I saw an old friend the other day. We met several years ago, and despite various circumstances, we always stayed in touch. We always used to have great talks, good discussions. He is one person who sees the world in a similar way to the way I see do, and so our chats always end up on the same note, the same page, or in a similar way. He had been away in a foreign country for a long time, and we hadn't seen each other in quite a while, so we had lots to catch up on. What we mainly talked about was how we felt we had changed in response to things that had happened in our lives during that span of time. It was fun to find out we had both learned similar lessons, and had both changed in similar ways.
One thing that kept coming up in our chat was the way we had overcome various limitations that we felt had constrained us in the past, how patterns of behaviour keep on cropping up, and how difficult it sometimes could be to succumb to the old ways of thinking or doing things. For him, he was able to sustain some major changes while he was away from his friends and family, and he was very pleased about that. Now that he is back home, certain pressures to conform to the old idea of who he was and how he acted are coming up all the time. I found this was true for me, as well, when I came back home from only a few short months of living away. I had made changes that I was happy with, and when I returned, it was very easy to revert back to old habits. For example, both of us, when we lived away from home, were very active and fit. When we came back, we stopped working out. Why? Because when we lived here, we were not active and fit, and so it's easy to revert back to the old familiar life.
The main thing we agreed on in regard to limitations was that most often, nobody hold us back but us. If you think of something that you have "always wanted to do", but haven't yet done, 9 times out of 10, the reason you haven't done it is because you haven't allowed yourself. It's not that somebody else is preventing you from doing that thing – it's you! So, then, the question becomes: do you truly want it? If you haven't allowed yourself to accomplish that thing, why not? Do you really want it, truly? Or are you perhaps afraid of what will happen if you actually do it?
I have discovered a limitation of my own, or rather, I have rediscovered a limitation that I have always had. I enrolled in a class this year that I thought would be difficult but interesting: philosophy of biology. Difficult, because I do not have an affinity for science, and I didn't study even the basics of any science in high school, which was 11 years ago. Interesting, mainly because of the philosophy of Darwin. Anyway, I went to my first class the other day, and I was completely overwhelmed. It was a two hour lecture, which didn't help, but I felt like I couldn't keep up at all. My head hurt by the end of the lecture. I went home dejected. I started the readings for next week. By the third sentence, my mind was wandering and I had that headache again. I was disappointed in myself. When I signed up, I really felt as though I could do it; I could take this course and do well, and learn a lot and enjoy it.
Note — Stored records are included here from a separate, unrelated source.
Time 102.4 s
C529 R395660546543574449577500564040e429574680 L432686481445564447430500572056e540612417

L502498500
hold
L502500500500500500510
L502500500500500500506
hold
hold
After the first day, I realized that was a pipe dream. There was no way I was going to be able to write knowledgeably about biology – NO WAY! So, this seemed to me to be a natural limitation. But, it's not, really. I could, if I so chose, study really hard, read additional text books, talk to people who know lots about biology, get extra help from the prof or TA, study with a partner, etc. However, I am making the decision not to do that, because it just isn't that important to me. I dropped the class and transferred into one I know I will do well in – philosophy of language.
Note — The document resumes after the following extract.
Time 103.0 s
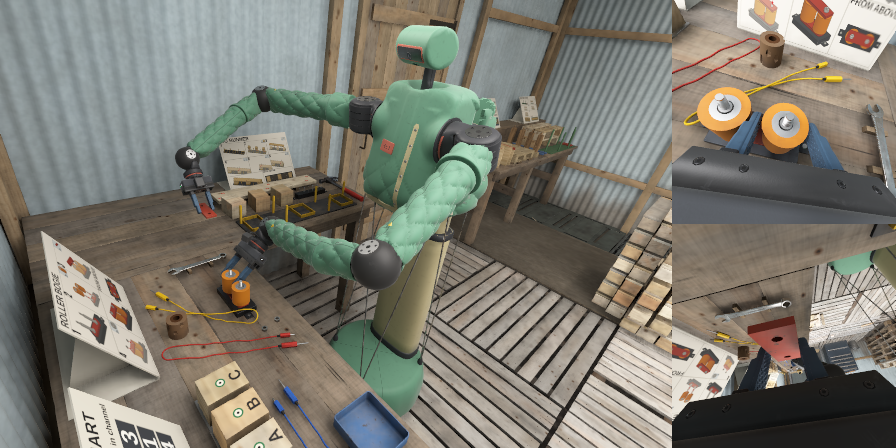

I hold myself back in all sorts of ways. I prevent myself from being as creative and artistic as I think I could be, and want to be. Nobody is stopping me from playing piano everyday, or painting, or writing stories. Just me. I prevent myself from being as active and fit as I want to be. Nobody keeps me from working out, or doing yoga, or going running, or lifting weights. Just me. I prevent myself from doing all sorts of things that I would love to do, like travel, buy a home, be debt-free, learn a language. I just don't do it! But I am slowly getting there, breaking down the limitations I have set up for myself. After all, I always wanted to study philosophy, and look at me now! It just requires the right amount of energy and dedication, and I know I will be able to do all the things I want to do in life, one limitation at a time.